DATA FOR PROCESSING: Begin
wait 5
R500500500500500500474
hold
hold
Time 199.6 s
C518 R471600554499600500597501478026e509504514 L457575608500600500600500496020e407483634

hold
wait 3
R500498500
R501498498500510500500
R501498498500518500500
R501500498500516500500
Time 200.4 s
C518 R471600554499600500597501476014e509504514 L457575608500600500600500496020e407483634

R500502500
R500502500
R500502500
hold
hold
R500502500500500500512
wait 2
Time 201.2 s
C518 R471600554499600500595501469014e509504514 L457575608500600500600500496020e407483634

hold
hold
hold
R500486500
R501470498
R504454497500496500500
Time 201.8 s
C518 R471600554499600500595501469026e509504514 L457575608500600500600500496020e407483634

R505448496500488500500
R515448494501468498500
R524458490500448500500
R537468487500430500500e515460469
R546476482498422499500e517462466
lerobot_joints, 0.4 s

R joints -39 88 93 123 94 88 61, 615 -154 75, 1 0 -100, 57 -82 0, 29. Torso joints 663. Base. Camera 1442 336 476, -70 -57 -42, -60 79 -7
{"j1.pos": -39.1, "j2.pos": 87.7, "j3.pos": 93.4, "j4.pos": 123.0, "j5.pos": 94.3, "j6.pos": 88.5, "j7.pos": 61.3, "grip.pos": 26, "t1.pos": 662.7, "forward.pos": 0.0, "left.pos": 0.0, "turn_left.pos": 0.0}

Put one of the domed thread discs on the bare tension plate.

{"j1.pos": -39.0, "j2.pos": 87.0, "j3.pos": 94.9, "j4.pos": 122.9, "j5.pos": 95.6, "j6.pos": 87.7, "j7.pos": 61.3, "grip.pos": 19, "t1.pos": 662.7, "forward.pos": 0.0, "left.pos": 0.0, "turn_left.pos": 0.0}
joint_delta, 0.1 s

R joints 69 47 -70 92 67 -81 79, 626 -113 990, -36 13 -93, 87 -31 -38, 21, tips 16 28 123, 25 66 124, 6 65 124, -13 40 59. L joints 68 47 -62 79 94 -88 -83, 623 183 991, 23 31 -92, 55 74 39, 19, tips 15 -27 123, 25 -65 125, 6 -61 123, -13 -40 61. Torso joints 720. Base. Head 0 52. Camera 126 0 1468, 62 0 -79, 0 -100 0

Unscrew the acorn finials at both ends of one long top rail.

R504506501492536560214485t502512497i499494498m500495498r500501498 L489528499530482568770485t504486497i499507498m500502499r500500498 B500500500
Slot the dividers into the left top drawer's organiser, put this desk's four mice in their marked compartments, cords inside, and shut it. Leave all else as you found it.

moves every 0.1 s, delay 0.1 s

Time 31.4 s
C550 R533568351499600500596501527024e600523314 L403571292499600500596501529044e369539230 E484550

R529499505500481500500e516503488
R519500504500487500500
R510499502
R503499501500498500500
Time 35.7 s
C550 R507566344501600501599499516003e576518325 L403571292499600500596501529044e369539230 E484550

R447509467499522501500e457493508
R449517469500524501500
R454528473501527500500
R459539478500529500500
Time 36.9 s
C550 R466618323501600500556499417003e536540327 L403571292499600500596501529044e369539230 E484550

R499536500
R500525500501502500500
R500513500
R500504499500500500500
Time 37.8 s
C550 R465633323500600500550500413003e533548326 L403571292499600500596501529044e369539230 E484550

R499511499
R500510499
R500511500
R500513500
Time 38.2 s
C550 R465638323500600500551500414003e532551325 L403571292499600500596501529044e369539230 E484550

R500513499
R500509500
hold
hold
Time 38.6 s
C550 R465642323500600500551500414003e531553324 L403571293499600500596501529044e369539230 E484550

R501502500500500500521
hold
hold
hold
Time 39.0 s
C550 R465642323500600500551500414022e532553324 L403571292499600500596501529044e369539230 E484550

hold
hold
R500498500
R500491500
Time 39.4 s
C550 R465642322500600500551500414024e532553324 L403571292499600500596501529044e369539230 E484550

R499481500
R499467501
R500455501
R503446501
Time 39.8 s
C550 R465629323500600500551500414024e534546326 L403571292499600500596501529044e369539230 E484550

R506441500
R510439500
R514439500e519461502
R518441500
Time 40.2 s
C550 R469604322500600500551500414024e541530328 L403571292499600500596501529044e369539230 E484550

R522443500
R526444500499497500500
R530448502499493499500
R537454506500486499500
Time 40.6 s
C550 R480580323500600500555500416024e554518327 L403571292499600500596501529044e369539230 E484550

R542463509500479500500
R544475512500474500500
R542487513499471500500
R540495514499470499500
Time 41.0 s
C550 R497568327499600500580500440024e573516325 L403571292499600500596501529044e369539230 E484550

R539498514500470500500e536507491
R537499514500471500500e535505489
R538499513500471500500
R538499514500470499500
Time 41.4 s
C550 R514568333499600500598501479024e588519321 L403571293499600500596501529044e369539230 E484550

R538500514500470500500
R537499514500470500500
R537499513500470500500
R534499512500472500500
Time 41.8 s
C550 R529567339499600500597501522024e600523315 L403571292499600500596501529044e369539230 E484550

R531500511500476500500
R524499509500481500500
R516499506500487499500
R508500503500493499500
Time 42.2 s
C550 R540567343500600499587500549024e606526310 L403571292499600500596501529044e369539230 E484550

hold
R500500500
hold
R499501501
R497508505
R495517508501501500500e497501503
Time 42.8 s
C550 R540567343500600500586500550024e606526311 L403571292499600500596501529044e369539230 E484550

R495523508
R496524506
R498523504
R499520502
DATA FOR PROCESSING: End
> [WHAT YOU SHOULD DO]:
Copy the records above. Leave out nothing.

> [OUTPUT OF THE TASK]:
wait 5
R500500500500500500474
hold
hold
Time 199.6 s
C518 R471600554499600500597501478026e509504514 L457575608500600500600500496020e407483634

hold
wait 3
R500498500
R501498498500510500500
R501498498500518500500
R501500498500516500500
Time 200.4 s
C518 R471600554499600500597501476014e509504514 L457575608500600500600500496020e407483634

R500502500
R500502500
R500502500
hold
hold
R500502500500500500512
wait 2
Time 201.2 s
C518 R471600554499600500595501469014e509504514 L457575608500600500600500496020e407483634

hold
hold
hold
R500486500
R501470498
R504454497500496500500
Time 201.8 s
C518 R471600554499600500595501469026e509504514 L457575608500600500600500496020e407483634

R505448496500488500500
R515448494501468498500
R524458490500448500500
R537468487500430500500e515460469
R546476482498422499500e517462466
lerobot_joints, 0.4 s

R joints -39 88 93 123 94 88 61, 615 -154 75, 1 0 -100, 57 -82 0, 29. Torso joints 663. Base. Camera 1442 336 476, -70 -57 -42, -60 79 -7
{"j1.pos": -39.1, "j2.pos": 87.7, "j3.pos": 93.4, "j4.pos": 123.0, "j5.pos": 94.3, "j6.pos": 88.5, "j7.pos": 61.3, "grip.pos": 26, "t1.pos": 662.7, "forward.pos": 0.0, "left.pos": 0.0, "turn_left.pos": 0.0}

Put one of the domed thread discs on the bare tension plate.

{"j1.pos": -39.0, "j2.pos": 87.0, "j3.pos": 94.9, "j4.pos": 122.9, "j5.pos": 95.6, "j6.pos": 87.7, "j7.pos": 61.3, "grip.pos": 19, "t1.pos": 662.7, "forward.pos": 0.0, "left.pos": 0.0, "turn_left.pos": 0.0}
joint_delta, 0.1 s

R joints 69 47 -70 92 67 -81 79, 626 -113 990, -36 13 -93, 87 -31 -38, 21, tips 16 28 123, 25 66 124, 6 65 124, -13 40 59. L joints 68 47 -62 79 94 -88 -83, 623 183 991, 23 31 -92, 55 74 39, 19, tips 15 -27 123, 25 -65 125, 6 -61 123, -13 -40 61. Torso joints 720. Base. Head 0 52. Camera 126 0 1468, 62 0 -79, 0 -100 0

Unscrew the acorn finials at both ends of one long top rail.

R504506501492536560214485t502512497i499494498m500495498r500501498 L489528499530482568770485t504486497i499507498m500502499r500500498 B500500500
Slot the dividers into the left top drawer's organiser, put this desk's four mice in their marked compartments, cords inside, and shut it. Leave all else as you found it.

moves every 0.1 s, delay 0.1 s

Time 31.4 s
C550 R533568351499600500596501527024e600523314 L403571292499600500596501529044e369539230 E484550

R529499505500481500500e516503488
R519500504500487500500
R510499502
R503499501500498500500
Time 35.7 s
C550 R507566344501600501599499516003e576518325 L403571292499600500596501529044e369539230 E484550

R447509467499522501500e457493508
R449517469500524501500
R454528473501527500500
R459539478500529500500
Time 36.9 s
C550 R466618323501600500556499417003e536540327 L403571292499600500596501529044e369539230 E484550

R499536500
R500525500501502500500
R500513500
R500504499500500500500
Time 37.8 s
C550 R465633323500600500550500413003e533548326 L403571292499600500596501529044e369539230 E484550

R499511499
R500510499
R500511500
R500513500
Time 38.2 s
C550 R465638323500600500551500414003e532551325 L403571292499600500596501529044e369539230 E484550

R500513499
R500509500
hold
hold
Time 38.6 s
C550 R465642323500600500551500414003e531553324 L403571293499600500596501529044e369539230 E484550

R501502500500500500521
hold
hold
hold
Time 39.0 s
C550 R465642323500600500551500414022e532553324 L403571292499600500596501529044e369539230 E484550

hold
hold
R500498500
R500491500
Time 39.4 s
C550 R465642322500600500551500414024e532553324 L403571292499600500596501529044e369539230 E484550

R499481500
R499467501
R500455501
R503446501
Time 39.8 s
C550 R465629323500600500551500414024e534546326 L403571292499600500596501529044e369539230 E484550

R506441500
R510439500
R514439500e519461502
R518441500
Time 40.2 s
C550 R469604322500600500551500414024e541530328 L403571292499600500596501529044e369539230 E484550

R522443500
R526444500499497500500
R530448502499493499500
R537454506500486499500
Time 40.6 s
C550 R480580323500600500555500416024e554518327 L403571292499600500596501529044e369539230 E484550

R542463509500479500500
R544475512500474500500
R542487513499471500500
R540495514499470499500
Time 41.0 s
C550 R497568327499600500580500440024e573516325 L403571292499600500596501529044e369539230 E484550

R539498514500470500500e536507491
R537499514500471500500e535505489
R538499513500471500500
R538499514500470499500
Time 41.4 s
C550 R514568333499600500598501479024e588519321 L403571293499600500596501529044e369539230 E484550

R538500514500470500500
R537499514500470500500
R537499513500470500500
R534499512500472500500
Time 41.8 s
C550 R529567339499600500597501522024e600523315 L403571292499600500596501529044e369539230 E484550

R531500511500476500500
R524499509500481500500
R516499506500487499500
R508500503500493499500
Time 42.2 s
C550 R540567343500600499587500549024e606526310 L403571292499600500596501529044e369539230 E484550

hold
R500500500
hold
R499501501
R497508505
R495517508501501500500e497501503
Time 42.8 s
C550 R540567343500600500586500550024e606526311 L403571292499600500596501529044e369539230 E484550

R495523508
R496524506
R498523504
R499520502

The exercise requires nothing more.